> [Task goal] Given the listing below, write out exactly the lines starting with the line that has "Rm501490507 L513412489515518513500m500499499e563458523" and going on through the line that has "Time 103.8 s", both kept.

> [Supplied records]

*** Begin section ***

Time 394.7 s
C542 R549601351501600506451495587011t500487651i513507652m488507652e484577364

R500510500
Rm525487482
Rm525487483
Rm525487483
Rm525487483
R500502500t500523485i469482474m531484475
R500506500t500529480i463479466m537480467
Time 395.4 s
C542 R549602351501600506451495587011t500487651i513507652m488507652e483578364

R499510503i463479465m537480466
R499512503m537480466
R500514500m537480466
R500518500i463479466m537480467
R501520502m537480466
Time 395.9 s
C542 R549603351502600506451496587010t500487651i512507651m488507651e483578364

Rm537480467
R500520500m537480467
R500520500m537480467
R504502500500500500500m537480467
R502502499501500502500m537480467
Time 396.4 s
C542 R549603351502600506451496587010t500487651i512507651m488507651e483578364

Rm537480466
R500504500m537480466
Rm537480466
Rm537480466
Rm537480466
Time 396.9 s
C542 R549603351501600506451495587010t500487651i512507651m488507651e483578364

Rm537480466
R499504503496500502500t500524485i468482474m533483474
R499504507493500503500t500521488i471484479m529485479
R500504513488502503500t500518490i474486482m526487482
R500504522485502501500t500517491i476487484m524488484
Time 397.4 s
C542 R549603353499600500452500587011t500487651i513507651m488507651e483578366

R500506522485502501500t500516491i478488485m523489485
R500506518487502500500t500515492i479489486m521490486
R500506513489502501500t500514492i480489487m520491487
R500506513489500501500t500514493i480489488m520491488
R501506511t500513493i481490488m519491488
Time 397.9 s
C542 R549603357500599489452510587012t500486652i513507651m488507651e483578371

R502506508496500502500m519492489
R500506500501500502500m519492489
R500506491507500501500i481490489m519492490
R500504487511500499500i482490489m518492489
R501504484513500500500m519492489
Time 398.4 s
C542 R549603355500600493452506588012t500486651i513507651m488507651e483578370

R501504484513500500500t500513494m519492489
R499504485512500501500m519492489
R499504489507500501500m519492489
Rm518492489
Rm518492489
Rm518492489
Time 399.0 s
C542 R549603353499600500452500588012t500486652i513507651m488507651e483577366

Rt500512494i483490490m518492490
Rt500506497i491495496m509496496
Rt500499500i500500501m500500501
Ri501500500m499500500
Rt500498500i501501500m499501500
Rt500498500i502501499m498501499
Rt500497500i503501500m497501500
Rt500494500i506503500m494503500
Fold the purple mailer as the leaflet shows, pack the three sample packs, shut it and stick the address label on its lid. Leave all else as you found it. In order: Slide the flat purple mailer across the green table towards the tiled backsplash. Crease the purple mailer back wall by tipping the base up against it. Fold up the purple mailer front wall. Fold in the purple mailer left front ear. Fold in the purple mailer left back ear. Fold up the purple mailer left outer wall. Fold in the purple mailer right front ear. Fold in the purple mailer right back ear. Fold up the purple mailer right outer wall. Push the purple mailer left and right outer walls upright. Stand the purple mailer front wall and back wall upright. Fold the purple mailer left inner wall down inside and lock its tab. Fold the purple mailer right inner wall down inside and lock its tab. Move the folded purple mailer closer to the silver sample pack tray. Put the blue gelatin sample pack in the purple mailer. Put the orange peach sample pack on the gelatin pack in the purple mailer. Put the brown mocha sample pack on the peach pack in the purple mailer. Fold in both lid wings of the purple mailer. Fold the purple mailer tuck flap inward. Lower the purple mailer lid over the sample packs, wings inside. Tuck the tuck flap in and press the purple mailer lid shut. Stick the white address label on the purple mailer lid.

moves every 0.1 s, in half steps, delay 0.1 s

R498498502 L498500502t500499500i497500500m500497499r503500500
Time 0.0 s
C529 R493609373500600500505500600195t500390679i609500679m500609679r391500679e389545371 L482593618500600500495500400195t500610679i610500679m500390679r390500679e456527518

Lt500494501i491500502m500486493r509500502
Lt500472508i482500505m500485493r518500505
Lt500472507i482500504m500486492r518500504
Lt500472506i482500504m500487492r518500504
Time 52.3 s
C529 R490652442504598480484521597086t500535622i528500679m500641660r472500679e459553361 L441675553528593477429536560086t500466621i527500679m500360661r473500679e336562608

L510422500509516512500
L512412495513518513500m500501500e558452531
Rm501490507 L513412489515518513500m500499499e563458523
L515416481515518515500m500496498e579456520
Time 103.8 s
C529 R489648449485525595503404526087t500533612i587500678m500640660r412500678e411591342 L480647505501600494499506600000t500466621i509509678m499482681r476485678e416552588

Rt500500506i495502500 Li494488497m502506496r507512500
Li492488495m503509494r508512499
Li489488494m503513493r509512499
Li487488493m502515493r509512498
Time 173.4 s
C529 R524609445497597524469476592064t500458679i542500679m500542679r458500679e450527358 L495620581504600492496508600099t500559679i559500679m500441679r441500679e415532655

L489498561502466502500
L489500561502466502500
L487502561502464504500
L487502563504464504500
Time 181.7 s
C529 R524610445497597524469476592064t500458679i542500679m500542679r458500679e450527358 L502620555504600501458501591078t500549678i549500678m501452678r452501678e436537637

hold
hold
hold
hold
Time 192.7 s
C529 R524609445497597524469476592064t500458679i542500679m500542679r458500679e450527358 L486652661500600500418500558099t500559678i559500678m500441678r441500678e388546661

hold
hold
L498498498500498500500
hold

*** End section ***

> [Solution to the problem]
Rm501490507 L513412489515518513500m500499499e563458523
L515416481515518515500m500496498e579456520
Time 103.8 s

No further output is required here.